With the death of Sanjar, the eastern Saljuq Empire was effectively at an end – its demise had essentially been brought about by the knife stroke of one Assassin in 1092. The Assassins had acquired a new leader in 1138, in the form of Umid’s son, Muhammad, and the early part of his reign shows an odd provincialism in the Ismaili chronicles. Successful cattle-rustling raids are recorded proudly, as is the failed and halfhearted attack by Sultan Masud on Alamut in 1143. However, most of the warfare recorded in the chronicles was related to a vicious local contest with the Saljuq governor of Rayy, who built towers out of the skulls of those whom he merely suspected of being Ismaili. The governor was eventually bought to heel on the orders of Sanjar, who also found him to be a problem, and he was later murdered in Sultan Masud’s court in Baghdad. Sanjar received his head in a box; perhaps it cheered him a little after the events of 1141.

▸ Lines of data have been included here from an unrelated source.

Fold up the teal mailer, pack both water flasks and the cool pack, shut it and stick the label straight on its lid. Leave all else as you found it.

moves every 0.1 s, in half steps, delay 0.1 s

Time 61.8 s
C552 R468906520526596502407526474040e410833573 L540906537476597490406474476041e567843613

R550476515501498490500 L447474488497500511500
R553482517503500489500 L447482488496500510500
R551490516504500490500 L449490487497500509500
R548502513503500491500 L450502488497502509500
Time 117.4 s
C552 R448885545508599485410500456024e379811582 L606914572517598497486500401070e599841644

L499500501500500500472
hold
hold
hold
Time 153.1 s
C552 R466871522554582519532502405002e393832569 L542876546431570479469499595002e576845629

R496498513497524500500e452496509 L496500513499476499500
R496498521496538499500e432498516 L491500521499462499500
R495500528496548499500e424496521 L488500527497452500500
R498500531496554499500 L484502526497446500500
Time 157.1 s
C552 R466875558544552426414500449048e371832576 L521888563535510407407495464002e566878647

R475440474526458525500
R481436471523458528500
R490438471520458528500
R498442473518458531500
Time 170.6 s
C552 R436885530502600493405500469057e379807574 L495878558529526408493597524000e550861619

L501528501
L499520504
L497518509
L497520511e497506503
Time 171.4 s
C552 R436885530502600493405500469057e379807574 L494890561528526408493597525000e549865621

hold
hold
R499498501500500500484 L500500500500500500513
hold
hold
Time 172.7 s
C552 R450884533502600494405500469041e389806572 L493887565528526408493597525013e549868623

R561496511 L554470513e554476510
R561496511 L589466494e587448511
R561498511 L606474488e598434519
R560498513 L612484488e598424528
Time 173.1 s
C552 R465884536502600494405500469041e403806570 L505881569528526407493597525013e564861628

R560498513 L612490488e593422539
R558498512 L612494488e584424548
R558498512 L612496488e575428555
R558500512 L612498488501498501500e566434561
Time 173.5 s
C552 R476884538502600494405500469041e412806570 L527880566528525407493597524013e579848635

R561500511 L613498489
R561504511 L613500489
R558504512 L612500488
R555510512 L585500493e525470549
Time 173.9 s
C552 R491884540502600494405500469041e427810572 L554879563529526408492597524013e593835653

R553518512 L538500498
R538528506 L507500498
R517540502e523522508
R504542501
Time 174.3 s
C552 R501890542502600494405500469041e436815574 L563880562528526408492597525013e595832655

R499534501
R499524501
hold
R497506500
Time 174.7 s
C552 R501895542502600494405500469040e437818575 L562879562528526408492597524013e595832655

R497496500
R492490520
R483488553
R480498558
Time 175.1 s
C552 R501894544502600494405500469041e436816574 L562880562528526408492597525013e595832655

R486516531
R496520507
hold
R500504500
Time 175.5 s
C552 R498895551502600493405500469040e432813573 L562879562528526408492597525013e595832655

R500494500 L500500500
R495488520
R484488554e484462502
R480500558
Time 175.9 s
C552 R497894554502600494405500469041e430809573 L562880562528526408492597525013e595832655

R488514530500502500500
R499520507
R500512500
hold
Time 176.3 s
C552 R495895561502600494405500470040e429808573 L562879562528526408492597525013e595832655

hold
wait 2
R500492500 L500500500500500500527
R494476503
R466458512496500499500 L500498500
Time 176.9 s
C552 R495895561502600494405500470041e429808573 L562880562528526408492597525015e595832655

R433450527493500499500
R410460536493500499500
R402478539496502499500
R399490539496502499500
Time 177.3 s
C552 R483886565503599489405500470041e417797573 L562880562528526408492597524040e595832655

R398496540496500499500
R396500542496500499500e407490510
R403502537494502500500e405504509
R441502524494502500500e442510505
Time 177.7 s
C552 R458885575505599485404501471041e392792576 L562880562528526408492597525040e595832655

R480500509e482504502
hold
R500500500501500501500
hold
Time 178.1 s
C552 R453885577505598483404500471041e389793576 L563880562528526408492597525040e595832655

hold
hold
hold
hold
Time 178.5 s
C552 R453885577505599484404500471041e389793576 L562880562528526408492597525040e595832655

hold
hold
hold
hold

In a rare break from the narrow local politics and murder described above, in 1143 the minor Saljuq sultan in control of Baghdad, Daud, was assassinated. He was far from his realm and visiting Tabriz, when four Syrian fidai’in took his life. The Assassins involved in the killing were listed in the roll of honour kept in Alamut, which recorded both the victims of the Assassins and the fidai’in who carried out the murders. This was indeed odd, as the men had most definitely come from Syria, not from Persia, and had acted at the very least in connivance with, and at the worst in direct collaboration with, Zangi, the ruler of Mosul and leading light of the Syrian jihad against the Crusaders.
To discover why Zangi wished Daud dead, why he was fighting a counter-Crusade, and even how the Crusaders had ever managed to take most of Syria and threaten Egypt with their dominion in the first place, we have to go back once again to the Assassins’ daggers, the death they brought and the fear they inspired.